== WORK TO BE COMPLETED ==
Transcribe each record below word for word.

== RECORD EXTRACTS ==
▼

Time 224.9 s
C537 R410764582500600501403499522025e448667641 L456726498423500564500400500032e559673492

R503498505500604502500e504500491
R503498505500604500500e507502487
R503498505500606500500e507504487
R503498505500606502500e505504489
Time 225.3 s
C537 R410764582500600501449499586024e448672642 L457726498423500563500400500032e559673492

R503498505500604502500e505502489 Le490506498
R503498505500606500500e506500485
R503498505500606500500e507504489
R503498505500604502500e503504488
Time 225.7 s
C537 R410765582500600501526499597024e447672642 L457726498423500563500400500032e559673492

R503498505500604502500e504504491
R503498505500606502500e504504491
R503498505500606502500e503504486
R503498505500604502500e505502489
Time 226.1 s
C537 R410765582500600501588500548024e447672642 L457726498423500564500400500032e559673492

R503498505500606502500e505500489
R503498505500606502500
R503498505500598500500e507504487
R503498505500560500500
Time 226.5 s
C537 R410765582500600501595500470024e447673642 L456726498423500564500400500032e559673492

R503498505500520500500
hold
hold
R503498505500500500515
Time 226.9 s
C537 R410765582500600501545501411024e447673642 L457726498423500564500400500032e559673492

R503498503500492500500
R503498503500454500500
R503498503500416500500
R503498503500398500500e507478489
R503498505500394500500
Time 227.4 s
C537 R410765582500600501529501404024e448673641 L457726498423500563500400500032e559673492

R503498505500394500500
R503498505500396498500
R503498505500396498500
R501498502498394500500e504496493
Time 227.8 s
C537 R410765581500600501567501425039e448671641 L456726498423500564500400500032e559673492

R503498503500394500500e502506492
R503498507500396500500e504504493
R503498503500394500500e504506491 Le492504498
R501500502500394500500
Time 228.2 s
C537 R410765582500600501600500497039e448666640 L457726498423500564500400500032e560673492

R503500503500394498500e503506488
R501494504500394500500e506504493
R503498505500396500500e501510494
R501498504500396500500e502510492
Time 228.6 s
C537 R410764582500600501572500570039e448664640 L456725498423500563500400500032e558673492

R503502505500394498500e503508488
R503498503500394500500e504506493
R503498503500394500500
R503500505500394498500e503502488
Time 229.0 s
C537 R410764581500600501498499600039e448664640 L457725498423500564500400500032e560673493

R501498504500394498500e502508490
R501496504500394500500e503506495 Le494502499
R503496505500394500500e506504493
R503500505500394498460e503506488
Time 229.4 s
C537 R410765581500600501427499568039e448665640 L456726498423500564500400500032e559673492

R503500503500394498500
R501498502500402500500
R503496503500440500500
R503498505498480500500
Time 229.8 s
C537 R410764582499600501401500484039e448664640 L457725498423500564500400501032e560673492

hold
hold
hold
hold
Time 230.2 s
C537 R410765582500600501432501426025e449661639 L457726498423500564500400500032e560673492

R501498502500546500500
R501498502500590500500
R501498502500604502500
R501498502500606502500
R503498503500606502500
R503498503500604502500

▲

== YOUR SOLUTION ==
Time 224.9 s
C537 R410764582500600501403499522025e448667641 L456726498423500564500400500032e559673492

R503498505500604502500e504500491
R503498505500604500500e507502487
R503498505500606500500e507504487
R503498505500606502500e505504489
Time 225.3 s
C537 R410764582500600501449499586024e448672642 L457726498423500563500400500032e559673492

R503498505500604502500e505502489 Le490506498
R503498505500606500500e506500485
R503498505500606500500e507504489
R503498505500604502500e503504488
Time 225.7 s
C537 R410765582500600501526499597024e447672642 L457726498423500563500400500032e559673492

R503498505500604502500e504504491
R503498505500606502500e504504491
R503498505500606502500e503504486
R503498505500604502500e505502489
Time 226.1 s
C537 R410765582500600501588500548024e447672642 L457726498423500564500400500032e559673492

R503498505500606502500e505500489
R503498505500606502500
R503498505500598500500e507504487
R503498505500560500500
Time 226.5 s
C537 R410765582500600501595500470024e447673642 L456726498423500564500400500032e559673492

R503498505500520500500
hold
hold
R503498505500500500515
Time 226.9 s
C537 R410765582500600501545501411024e447673642 L457726498423500564500400500032e559673492

R503498503500492500500
R503498503500454500500
R503498503500416500500
R503498503500398500500e507478489
R503498505500394500500
Time 227.4 s
C537 R410765582500600501529501404024e448673641 L457726498423500563500400500032e559673492

R503498505500394500500
R503498505500396498500
R503498505500396498500
R501498502498394500500e504496493
Time 227.8 s
C537 R410765581500600501567501425039e448671641 L456726498423500564500400500032e559673492

R503498503500394500500e502506492
R503498507500396500500e504504493
R503498503500394500500e504506491 Le492504498
R501500502500394500500
Time 228.2 s
C537 R410765582500600501600500497039e448666640 L457726498423500564500400500032e560673492

R503500503500394498500e503506488
R501494504500394500500e506504493
R503498505500396500500e501510494
R501498504500396500500e502510492
Time 228.6 s
C537 R410764582500600501572500570039e448664640 L456725498423500563500400500032e558673492

R503502505500394498500e503508488
R503498503500394500500e504506493
R503498503500394500500
R503500505500394498500e503502488
Time 229.0 s
C537 R410764581500600501498499600039e448664640 L457725498423500564500400500032e560673493

R501498504500394498500e502508490
R501496504500394500500e503506495 Le494502499
R503496505500394500500e506504493
R503500505500394498460e503506488
Time 229.4 s
C537 R410765581500600501427499568039e448665640 L456726498423500564500400500032e559673492

R503500503500394498500
R501498502500402500500
R503496503500440500500
R503498505498480500500
Time 229.8 s
C537 R410764582499600501401500484039e448664640 L457725498423500564500400501032e560673492

hold
hold
hold
hold
Time 230.2 s
C537 R410765582500600501432501426025e449661639 L457726498423500564500400500032e560673492

R501498502500546500500
R501498502500590500500
R501498502500604502500
R501498502500606502500
R503498503500606502500
R503498503500604502500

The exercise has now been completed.